To further investigate the correlation between gene expression and methylation levels, the methylated genes were divided into the five groups according to the methylation levels of promoter and gene body (Figure S10B). The genes with the highest methylation levels (group 5) in the CHG and CHH contexts (the bottom two rows of panels) in the gene body regions (left two panels) had the lowest expression levels in both the ‘HC’ and ‘QG’ mature fruits, and the genes with the lowest methylation levels in the CG context in gene body regions (group 1) had the lowest expression levels in both the ‘HC’ and ‘QG’ mature fruits (Figure S10B).
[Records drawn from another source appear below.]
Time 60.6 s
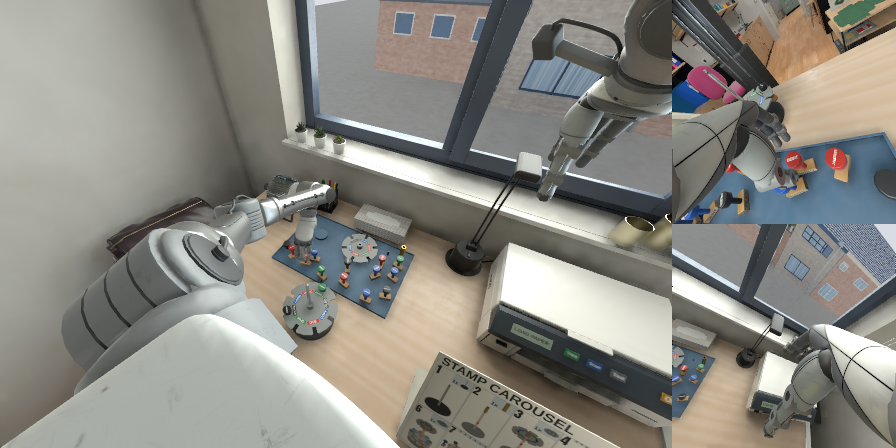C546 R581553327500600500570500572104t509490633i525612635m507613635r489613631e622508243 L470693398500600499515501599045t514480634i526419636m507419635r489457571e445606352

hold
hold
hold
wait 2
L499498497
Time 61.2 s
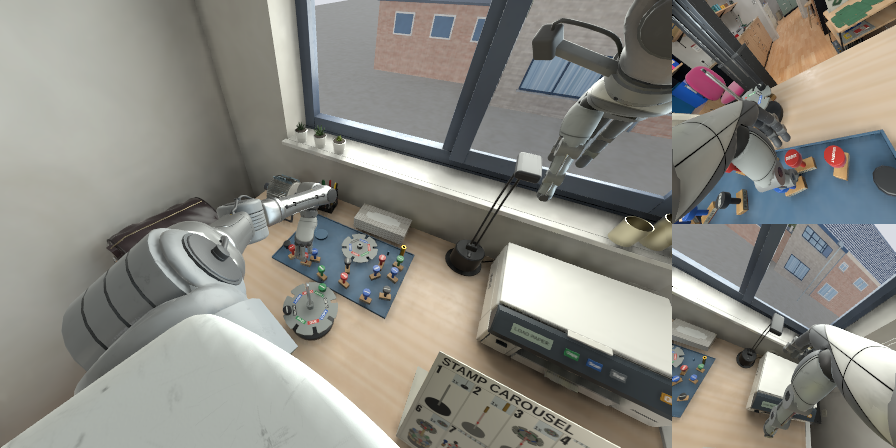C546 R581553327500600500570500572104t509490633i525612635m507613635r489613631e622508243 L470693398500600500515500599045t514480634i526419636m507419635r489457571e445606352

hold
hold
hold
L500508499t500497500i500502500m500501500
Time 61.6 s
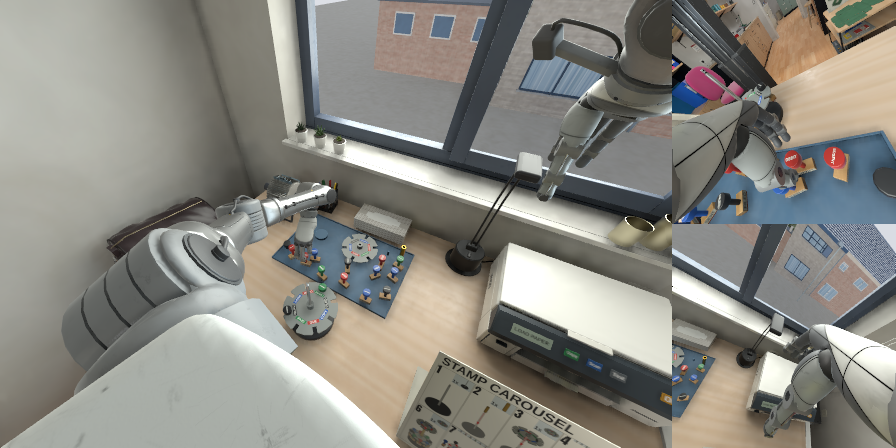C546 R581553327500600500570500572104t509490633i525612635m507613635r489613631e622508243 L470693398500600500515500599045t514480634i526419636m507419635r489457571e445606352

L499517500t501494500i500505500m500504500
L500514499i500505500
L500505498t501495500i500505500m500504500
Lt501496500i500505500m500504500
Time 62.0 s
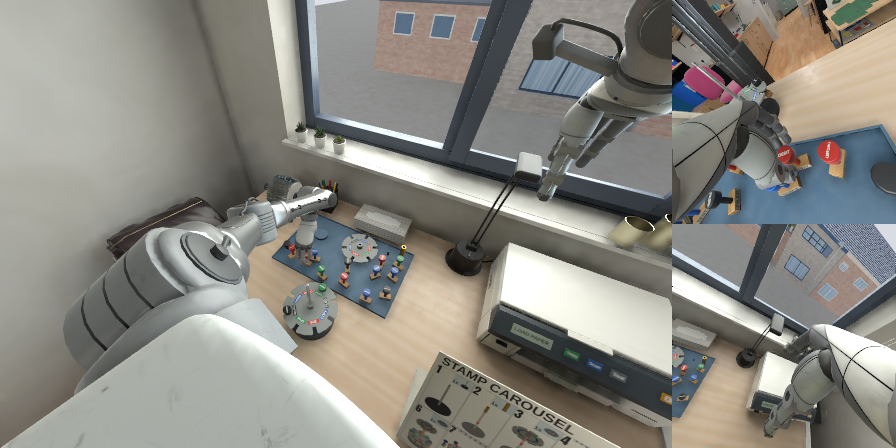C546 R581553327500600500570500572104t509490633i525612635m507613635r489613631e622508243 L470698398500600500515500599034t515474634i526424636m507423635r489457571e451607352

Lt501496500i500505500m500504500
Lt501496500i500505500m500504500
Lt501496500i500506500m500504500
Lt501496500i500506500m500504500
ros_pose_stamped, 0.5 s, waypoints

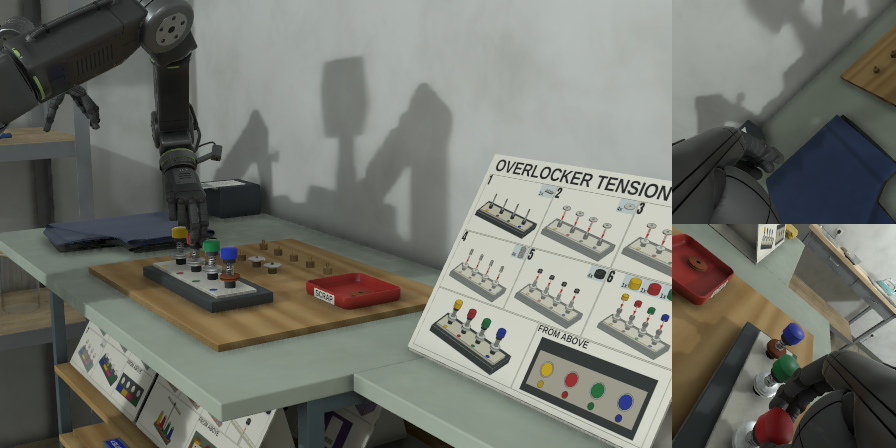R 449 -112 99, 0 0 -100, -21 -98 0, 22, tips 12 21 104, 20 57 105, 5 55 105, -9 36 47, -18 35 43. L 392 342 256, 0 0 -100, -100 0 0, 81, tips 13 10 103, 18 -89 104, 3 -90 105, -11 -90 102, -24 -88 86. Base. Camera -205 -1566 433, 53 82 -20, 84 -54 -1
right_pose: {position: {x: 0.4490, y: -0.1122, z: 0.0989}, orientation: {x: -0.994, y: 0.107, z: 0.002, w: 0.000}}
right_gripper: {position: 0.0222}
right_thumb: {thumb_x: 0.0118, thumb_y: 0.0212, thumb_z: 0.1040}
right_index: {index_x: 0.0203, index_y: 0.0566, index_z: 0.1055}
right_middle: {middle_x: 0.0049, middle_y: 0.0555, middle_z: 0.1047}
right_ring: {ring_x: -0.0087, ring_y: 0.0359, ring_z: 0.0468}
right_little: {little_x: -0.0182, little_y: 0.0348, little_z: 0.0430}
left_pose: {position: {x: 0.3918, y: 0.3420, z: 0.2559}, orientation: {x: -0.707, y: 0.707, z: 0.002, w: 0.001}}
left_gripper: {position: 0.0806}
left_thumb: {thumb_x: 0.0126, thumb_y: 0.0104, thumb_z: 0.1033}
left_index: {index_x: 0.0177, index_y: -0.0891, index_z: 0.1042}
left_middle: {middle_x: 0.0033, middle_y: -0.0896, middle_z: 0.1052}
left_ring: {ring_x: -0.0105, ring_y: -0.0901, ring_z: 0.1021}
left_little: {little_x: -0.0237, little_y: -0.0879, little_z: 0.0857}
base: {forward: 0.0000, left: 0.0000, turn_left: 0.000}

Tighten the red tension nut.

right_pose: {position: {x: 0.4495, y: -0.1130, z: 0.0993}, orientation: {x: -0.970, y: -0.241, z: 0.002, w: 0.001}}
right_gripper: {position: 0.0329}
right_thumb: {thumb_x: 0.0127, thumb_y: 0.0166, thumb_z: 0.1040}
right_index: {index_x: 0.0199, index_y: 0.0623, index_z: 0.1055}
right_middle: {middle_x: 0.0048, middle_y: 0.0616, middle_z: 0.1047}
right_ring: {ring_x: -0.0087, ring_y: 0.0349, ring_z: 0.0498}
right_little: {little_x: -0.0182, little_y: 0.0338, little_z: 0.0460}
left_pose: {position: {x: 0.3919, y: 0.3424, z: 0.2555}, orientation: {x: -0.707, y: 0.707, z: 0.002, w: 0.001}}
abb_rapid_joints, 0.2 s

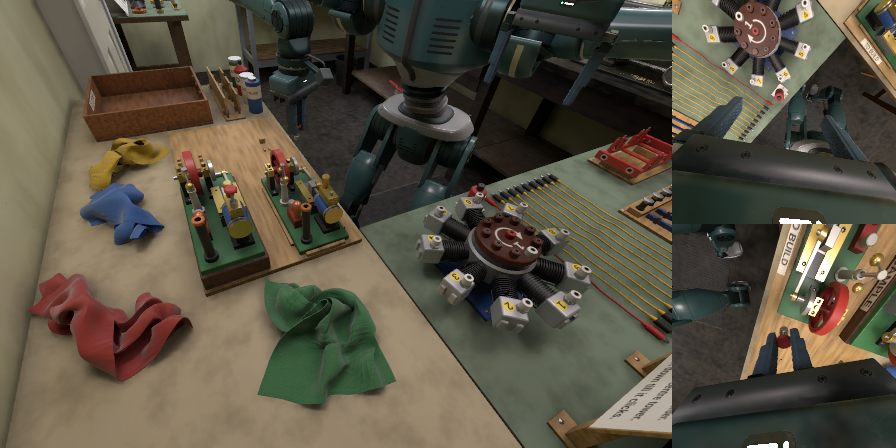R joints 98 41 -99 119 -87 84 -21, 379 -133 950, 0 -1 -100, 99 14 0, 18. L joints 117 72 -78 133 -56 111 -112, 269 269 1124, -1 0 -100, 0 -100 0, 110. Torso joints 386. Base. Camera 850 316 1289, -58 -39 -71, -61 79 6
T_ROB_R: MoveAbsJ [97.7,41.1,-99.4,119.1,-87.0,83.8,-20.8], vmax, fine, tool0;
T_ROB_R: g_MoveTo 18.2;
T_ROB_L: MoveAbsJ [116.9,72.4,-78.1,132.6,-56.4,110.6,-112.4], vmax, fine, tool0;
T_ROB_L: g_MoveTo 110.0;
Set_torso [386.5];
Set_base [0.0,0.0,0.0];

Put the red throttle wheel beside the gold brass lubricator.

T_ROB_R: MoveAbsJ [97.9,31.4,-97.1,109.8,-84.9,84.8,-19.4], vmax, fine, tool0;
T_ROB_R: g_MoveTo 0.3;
This indicated that the methylation level within genic regions in the CHH and CHG contexts was negatively correlated with gene expression level, whereas methylation level of gene body regions in the CG context was positively correlated with gene expression level. A similar finding was obtained for the CHG and CG contexts in the promoter regions. Thus, the gene expression and methylation levels were inversely related in both the ‘HC’ and ‘QG’ mature fruits (Figure S10B). In contrast, genes which contained highest methylation levels in the promoter regions in the CHH context (group 5), had the highest expression levels, implying the gene expression level is positively correlated with methylation level in promoter regions.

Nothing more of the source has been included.